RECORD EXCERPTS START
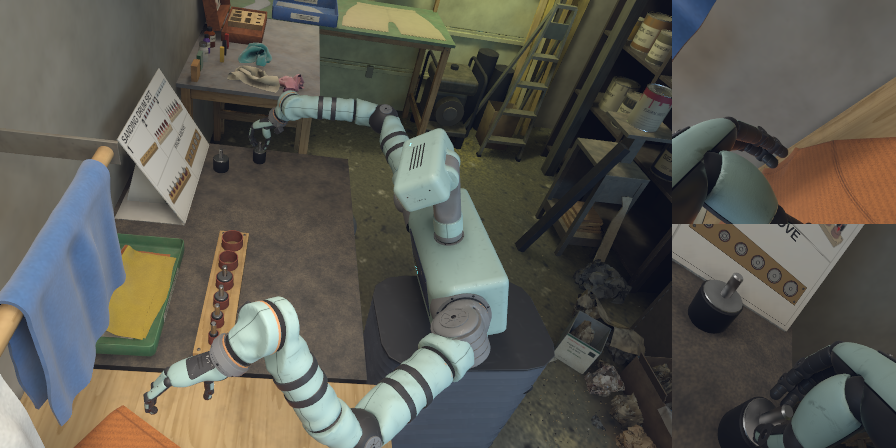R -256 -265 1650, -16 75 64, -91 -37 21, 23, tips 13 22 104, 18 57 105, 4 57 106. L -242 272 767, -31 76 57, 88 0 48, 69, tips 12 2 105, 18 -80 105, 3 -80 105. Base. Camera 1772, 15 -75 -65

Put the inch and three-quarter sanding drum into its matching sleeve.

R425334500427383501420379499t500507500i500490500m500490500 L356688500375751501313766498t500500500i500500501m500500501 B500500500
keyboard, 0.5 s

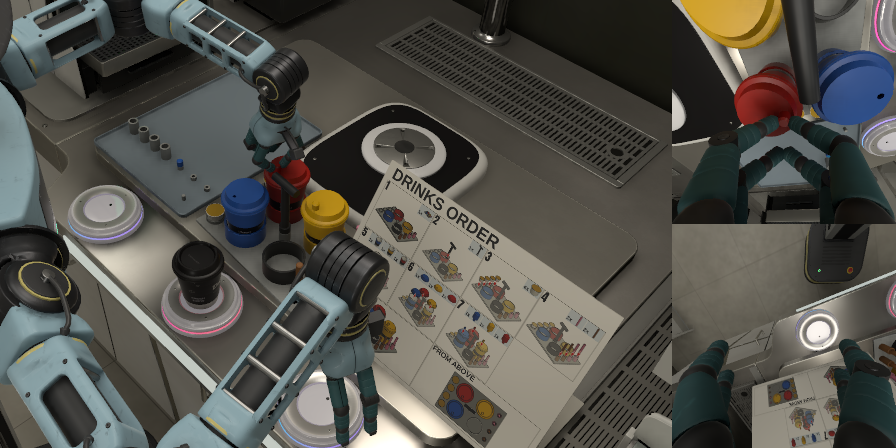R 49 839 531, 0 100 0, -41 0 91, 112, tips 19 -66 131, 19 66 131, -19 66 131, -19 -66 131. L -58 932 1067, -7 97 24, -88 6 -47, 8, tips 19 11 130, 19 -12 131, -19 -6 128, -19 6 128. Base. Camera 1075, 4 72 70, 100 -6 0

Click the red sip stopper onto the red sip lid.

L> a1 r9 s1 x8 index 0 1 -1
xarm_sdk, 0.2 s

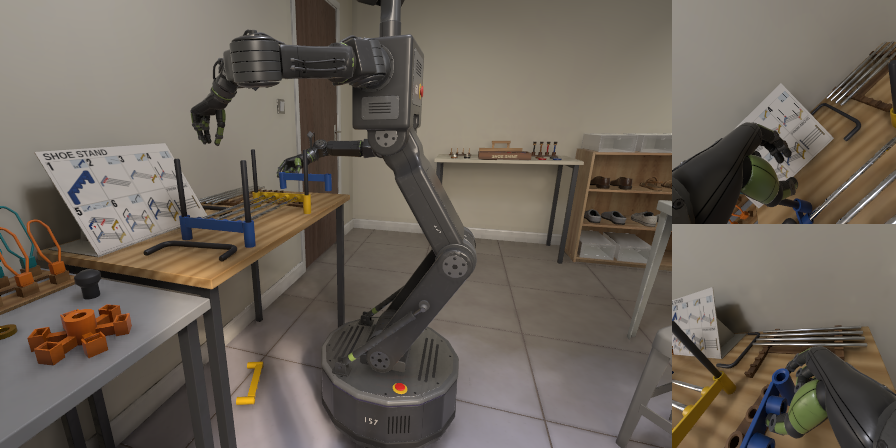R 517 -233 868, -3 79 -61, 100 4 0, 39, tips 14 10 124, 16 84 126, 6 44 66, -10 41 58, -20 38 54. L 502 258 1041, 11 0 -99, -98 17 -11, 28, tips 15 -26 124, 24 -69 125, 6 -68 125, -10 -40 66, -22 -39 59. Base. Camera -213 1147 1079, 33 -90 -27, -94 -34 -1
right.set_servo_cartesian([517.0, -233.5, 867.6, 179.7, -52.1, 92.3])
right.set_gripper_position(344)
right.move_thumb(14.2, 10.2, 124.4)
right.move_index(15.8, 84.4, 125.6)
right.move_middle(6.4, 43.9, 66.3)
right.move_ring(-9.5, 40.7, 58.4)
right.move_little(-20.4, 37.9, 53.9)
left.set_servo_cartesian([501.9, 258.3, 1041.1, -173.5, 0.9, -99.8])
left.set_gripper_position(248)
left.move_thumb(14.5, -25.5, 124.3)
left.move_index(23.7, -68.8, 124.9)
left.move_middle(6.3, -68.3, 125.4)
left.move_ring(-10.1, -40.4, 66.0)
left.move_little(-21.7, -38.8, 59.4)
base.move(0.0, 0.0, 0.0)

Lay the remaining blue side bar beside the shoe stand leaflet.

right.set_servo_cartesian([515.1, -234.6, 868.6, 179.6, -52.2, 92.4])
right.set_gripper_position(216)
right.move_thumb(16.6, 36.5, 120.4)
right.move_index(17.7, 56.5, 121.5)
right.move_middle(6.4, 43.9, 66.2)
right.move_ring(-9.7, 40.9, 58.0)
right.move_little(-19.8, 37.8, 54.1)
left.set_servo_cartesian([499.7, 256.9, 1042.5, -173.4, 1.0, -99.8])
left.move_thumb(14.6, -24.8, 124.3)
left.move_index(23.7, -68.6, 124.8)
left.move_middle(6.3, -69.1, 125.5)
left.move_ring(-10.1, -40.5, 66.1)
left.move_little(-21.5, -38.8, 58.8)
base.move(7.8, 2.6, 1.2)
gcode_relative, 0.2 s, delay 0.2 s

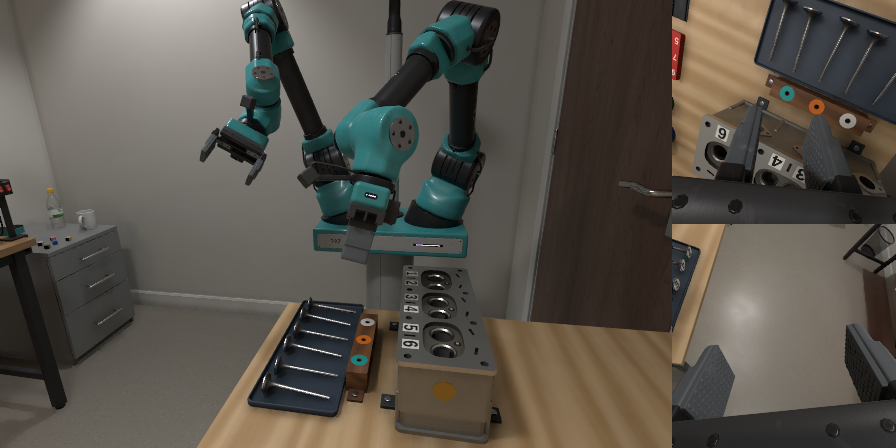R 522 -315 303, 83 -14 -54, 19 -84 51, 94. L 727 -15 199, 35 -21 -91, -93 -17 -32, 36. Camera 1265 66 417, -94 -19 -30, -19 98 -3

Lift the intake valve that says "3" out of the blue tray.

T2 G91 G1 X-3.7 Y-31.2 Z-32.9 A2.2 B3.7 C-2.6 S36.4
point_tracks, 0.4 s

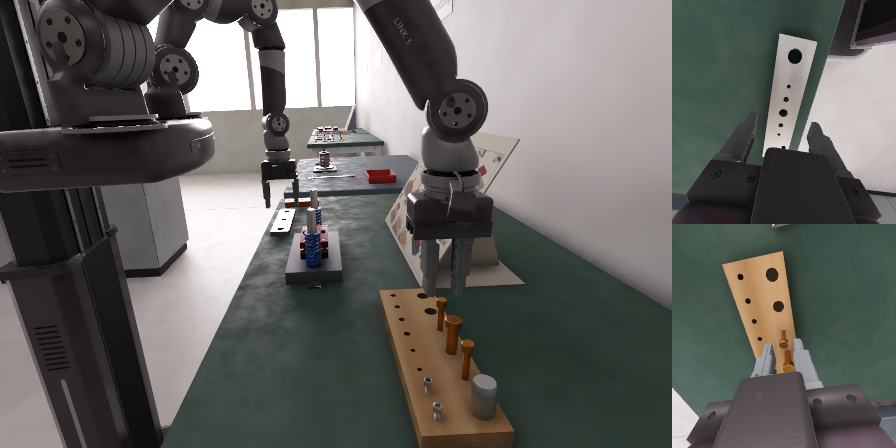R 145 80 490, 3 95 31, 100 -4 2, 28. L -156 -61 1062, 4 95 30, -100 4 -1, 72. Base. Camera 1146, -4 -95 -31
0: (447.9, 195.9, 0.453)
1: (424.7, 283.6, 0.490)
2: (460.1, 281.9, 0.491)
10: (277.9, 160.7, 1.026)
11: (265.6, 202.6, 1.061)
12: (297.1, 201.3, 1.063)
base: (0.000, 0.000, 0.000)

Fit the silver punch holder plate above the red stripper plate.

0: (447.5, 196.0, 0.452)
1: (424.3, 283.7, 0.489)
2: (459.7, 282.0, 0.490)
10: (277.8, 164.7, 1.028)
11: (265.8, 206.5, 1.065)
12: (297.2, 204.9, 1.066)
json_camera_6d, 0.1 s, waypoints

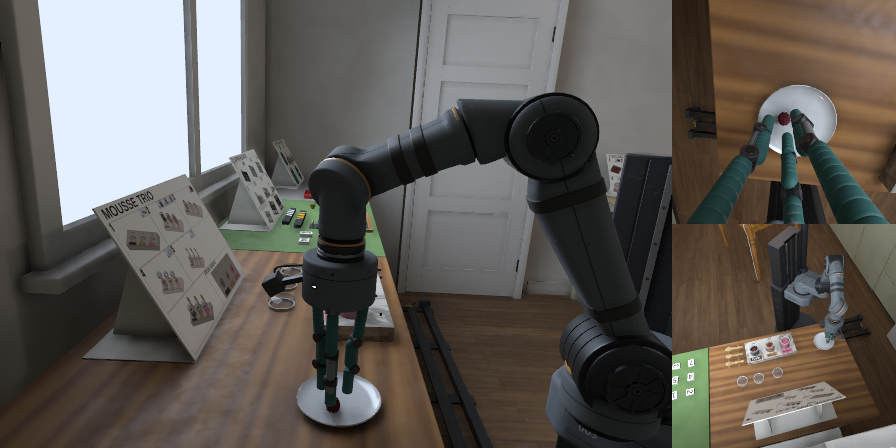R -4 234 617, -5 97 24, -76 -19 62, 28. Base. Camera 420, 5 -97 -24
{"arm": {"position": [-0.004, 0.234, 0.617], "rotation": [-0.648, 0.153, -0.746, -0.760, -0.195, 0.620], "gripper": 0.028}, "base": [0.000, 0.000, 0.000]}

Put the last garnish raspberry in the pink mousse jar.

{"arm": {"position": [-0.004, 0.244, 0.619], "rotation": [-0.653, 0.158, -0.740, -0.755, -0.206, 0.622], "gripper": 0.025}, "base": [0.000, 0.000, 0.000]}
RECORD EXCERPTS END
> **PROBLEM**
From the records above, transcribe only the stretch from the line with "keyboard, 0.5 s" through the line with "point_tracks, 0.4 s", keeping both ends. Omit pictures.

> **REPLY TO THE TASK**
keyboard, 0.5 s

R 49 839 531, 0 100 0, -41 0 91, 112, tips 19 -66 131, 19 66 131, -19 66 131, -19 -66 131. L -58 932 1067, -7 97 24, -88 6 -47, 8, tips 19 11 130, 19 -12 131, -19 -6 128, -19 6 128. Base. Camera 1075, 4 72 70, 100 -6 0

Click the red sip stopper onto the red sip lid.

L> a1 r9 s1 x8 index 0 1 -1
xarm_sdk, 0.2 s

R 517 -233 868, -3 79 -61, 100 4 0, 39, tips 14 10 124, 16 84 126, 6 44 66, -10 41 58, -20 38 54. L 502 258 1041, 11 0 -99, -98 17 -11, 28, tips 15 -26 124, 24 -69 125, 6 -68 125, -10 -40 66, -22 -39 59. Base. Camera -213 1147 1079, 33 -90 -27, -94 -34 -1
right.set_servo_cartesian([517.0, -233.5, 867.6, 179.7, -52.1, 92.3])
right.set_gripper_position(344)
right.move_thumb(14.2, 10.2, 124.4)
right.move_index(15.8, 84.4, 125.6)
right.move_middle(6.4, 43.9, 66.3)
right.move_ring(-9.5, 40.7, 58.4)
right.move_little(-20.4, 37.9, 53.9)
left.set_servo_cartesian([501.9, 258.3, 1041.1, -173.5, 0.9, -99.8])
left.set_gripper_position(248)
left.move_thumb(14.5, -25.5, 124.3)
left.move_index(23.7, -68.8, 124.9)
left.move_middle(6.3, -68.3, 125.4)
left.move_ring(-10.1, -40.4, 66.0)
left.move_little(-21.7, -38.8, 59.4)
base.move(0.0, 0.0, 0.0)

Lay the remaining blue side bar beside the shoe stand leaflet.

right.set_servo_cartesian([515.1, -234.6, 868.6, 179.6, -52.2, 92.4])
right.set_gripper_position(216)
right.move_thumb(16.6, 36.5, 120.4)
right.move_index(17.7, 56.5, 121.5)
right.move_middle(6.4, 43.9, 66.2)
right.move_ring(-9.7, 40.9, 58.0)
right.move_little(-19.8, 37.8, 54.1)
left.set_servo_cartesian([499.7, 256.9, 1042.5, -173.4, 1.0, -99.8])
left.move_thumb(14.6, -24.8, 124.3)
left.move_index(23.7, -68.6, 124.8)
left.move_middle(6.3, -69.1, 125.5)
left.move_ring(-10.1, -40.5, 66.1)
left.move_little(-21.5, -38.8, 58.8)
base.move(7.8, 2.6, 1.2)
gcode_relative, 0.2 s, delay 0.2 s

R 522 -315 303, 83 -14 -54, 19 -84 51, 94. L 727 -15 199, 35 -21 -91, -93 -17 -32, 36. Camera 1265 66 417, -94 -19 -30, -19 98 -3

Lift the intake valve that says "3" out of the blue tray.

T2 G91 G1 X-3.7 Y-31.2 Z-32.9 A2.2 B3.7 C-2.6 S36.4
point_tracks, 0.4 s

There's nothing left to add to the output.